In this example, we consider the Ishigami function [IH90]

\[f(x_1,x_2,x_3)=\sin(x_1)+7\sin(x_2)^2+0.1*x_3^4\sin(x_1)\]

implemented as an MDODiscipline by the IshigamiDiscipline. It is commonly used with the independent random variables \(X_1\), \(X_2\) and \(X_3\) uniformly distributed between \(-\pi\) and \(\pi\) and defined in the IshigamiSpace.

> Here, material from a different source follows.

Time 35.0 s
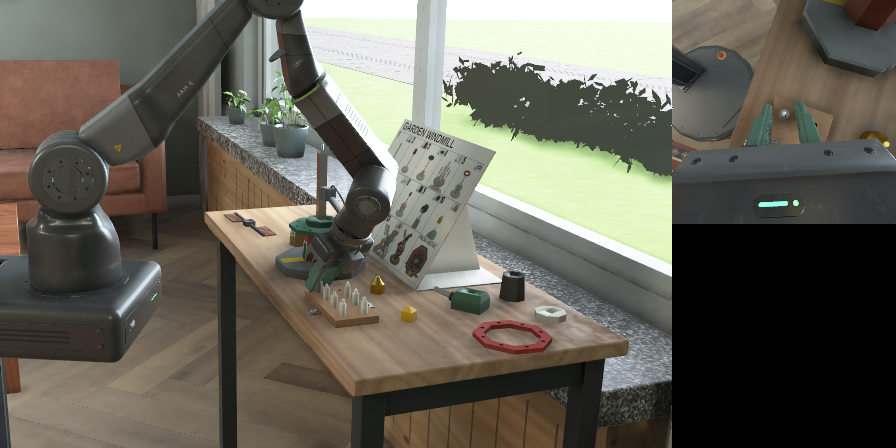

discipline = IshigamiDiscipline()
uncertain_space = IshigamiSpace()

Then, we run sensitivity analysis of type CorrelationAnalysis:

sensitivity_analysis = CorrelationAnalysis([discipline], uncertain_space, 1000)
sensitivity_analysis.compute_indices()
{'pearson': {'y': [{'x1': array([0.46230446]), 'x2': array([0.02059071]), 'x3': array([0.04979026])}]}, 'spearman': {'y': [{'x1': array([0.47177886]), 'x2': array([0.03220921]), 'x3': array([0.04128518])}]}, 'pcc': {'y': [{'x1': array([0.46282123]), 'x2': array([0.0306214]), 'x3': array([0.0512473])}]}, 'prcc': {'y': [{'x1': array([0.47248718]), 'x2': array([0.04368652]), 'x3': array([0.0419606])}]}, 'src': {'y': [{'x1': array([0.46220697]), 'x2': array([0.027121]), 'x3': array([0.04542585])}]}, 'srrc': {'y': [{'x1': array([0.4718925]), 'x2': array([0.03849088]), 'x3': array([0.03696642])}]}, 'ssrrc': {'y': [{'x1': array([0.46220697]), 'x2': array([0.027121]), 'x3': array([0.04542585])}]}}

The resulting indices are

  • the Pearson correlation coefficients,

  • the Spearman correlation coefficients,

  • the Partial Correlation Coefficients (PCC),

  • the Partial Rank Correlation Coefficients (PRCC),

  • the Standard Regression Coefficients (SRC),

  • the Standard Rank Regression Coefficient (SRRC),

  • the Signed Standard Rank Regression Coefficient (SSRRC):

pprint.pprint(sensitivity_analysis.indices)
{'pcc': {'y': [{'x1': array([0.46282123]),
                'x2': array([0.0306214]),
                'x3': array([0.0512473])}]},
 'pearson': {'y': [{'x1': array([0.46230446]),
                    'x2': array([0.02059071]),
                    'x3': array([0.04979026])}]},
 'prcc': {'y': [{'x1': array([0.47248718]),
                 'x2': array([0.04368652]),
                 'x3': array([0.0419606])}]},
 'spearman': {'y': [{'x1': array([0.47177886]),
                     'x2': array([0.03220921]),
                     'x3': array([0.04128518])}]},
 'src': {'y': [{'x1': array([0.46220697]),
                'x2': array([0.027121]),
                'x3': array([0.04542585])}]},
 'srrc': {'y': [{'x1': array([0.4718925]),
                 'x2': array([0.03849088]),
                 'x3': array([0.03696642])}]},
 'ssrrc': {'y': [{'x1': array([0.46220697]),
                  'x2': array([0.027121]),
                  'x3': array([0.04542585])}]}}

The main indices corresponds to the Spearman correlation indices (this main method can be changed with CorrelationAnalysis.main_method):

pprint.pprint(sensitivity_analysis.main_indices)
{'y': [{'x1': array([0.47177886]),
        'x2': array([0.03220921]),
        'x3': array([0.04128518])}]}

We can also sort the input parameters by decreasing order of influence:

print(sensitivity_analysis.sort_parameters("y"))
['x1', 'x3', 'x2']

Lastly, we can use the method CorrelationAnalysis.plot() to visualize the different correlation coefficients:

sensitivity_analysis.plot("y", save=False, show=True)
Correlation indices for the output y(0)

Total running time of the script: ( 0 minutes 1.437 seconds)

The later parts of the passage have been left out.